The singing of incantations, galdr, is described in the sagas,
but this is not a tradition that has survived – naturally, as this was
a thoroughly pagan practice. The word galdr comes from gala (to
crow, cry, scream, sing incantations) and implies singing in a shrill
voice.
Cow horn (track 15)
The two oldest music horns with finger holes so far discovered in
Scandinavia are well preserved, and both are made of horn from heifers
about three years old. They were found in Sweden, one horn dates back
to the sixth century and the other to about 950 A.D. The Swedish custom
of playing calls and melodies on such horns has carried on unbroken
right up to our own time.

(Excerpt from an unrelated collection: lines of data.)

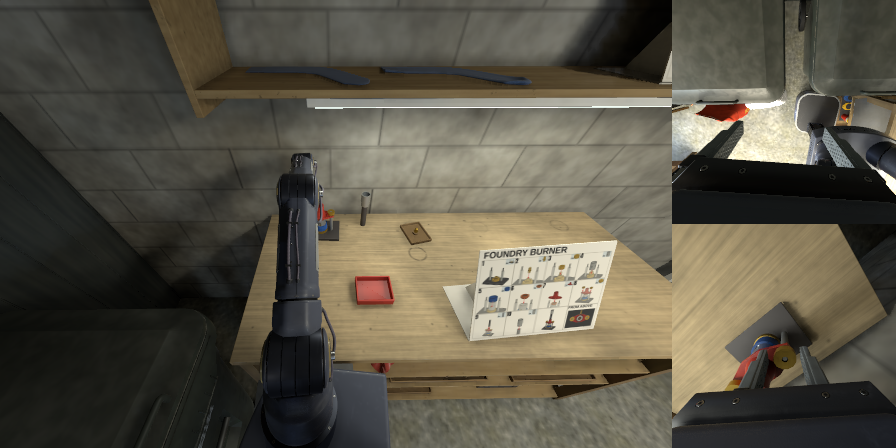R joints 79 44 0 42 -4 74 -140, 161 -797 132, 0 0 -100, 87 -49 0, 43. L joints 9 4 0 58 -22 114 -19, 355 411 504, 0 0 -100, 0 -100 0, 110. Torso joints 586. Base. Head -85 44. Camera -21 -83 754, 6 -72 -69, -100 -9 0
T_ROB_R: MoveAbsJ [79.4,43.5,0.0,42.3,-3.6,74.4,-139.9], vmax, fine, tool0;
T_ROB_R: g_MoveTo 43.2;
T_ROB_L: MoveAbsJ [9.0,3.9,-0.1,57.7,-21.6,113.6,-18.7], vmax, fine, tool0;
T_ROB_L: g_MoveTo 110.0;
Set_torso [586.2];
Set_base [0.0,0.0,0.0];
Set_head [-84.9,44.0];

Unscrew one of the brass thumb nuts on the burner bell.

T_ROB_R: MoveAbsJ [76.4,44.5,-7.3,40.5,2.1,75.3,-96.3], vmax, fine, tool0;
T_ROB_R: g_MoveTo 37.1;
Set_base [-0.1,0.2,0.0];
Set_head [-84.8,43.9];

The Viking horn from 950 is completely
intact, and the 'Riksspelman' (state musician) Pelle Jacobsson, who has
been permitted to play on it, told us when we first met him that only a
slight adjustment was needed before he could play all his melodies on
this horn that is more than one thousand years old!
References to music horns from the Viking period are known from the
riddles in the Anglo-Saxon manuscript, The Exeter Book, which
dates from the last half of the tenth century. The famous Bayeux
Tapestry, which was woven shortly after 1066, depicts a horn player
playing at a feast. Other and more detailed pictures from the eleventh
century also show a technique of playing completely identical with the
one traditionally used in Sweden, where one hand partially stops the
bell, exactly like the modern French horn.
Bone flutes
Bone flutes from the Viking period have been found in large numbers all
over the North. Most of them were made of sheep's bone, but some were
made of bone from deer, pigs, dogs, geese, eagles, swans and cranes.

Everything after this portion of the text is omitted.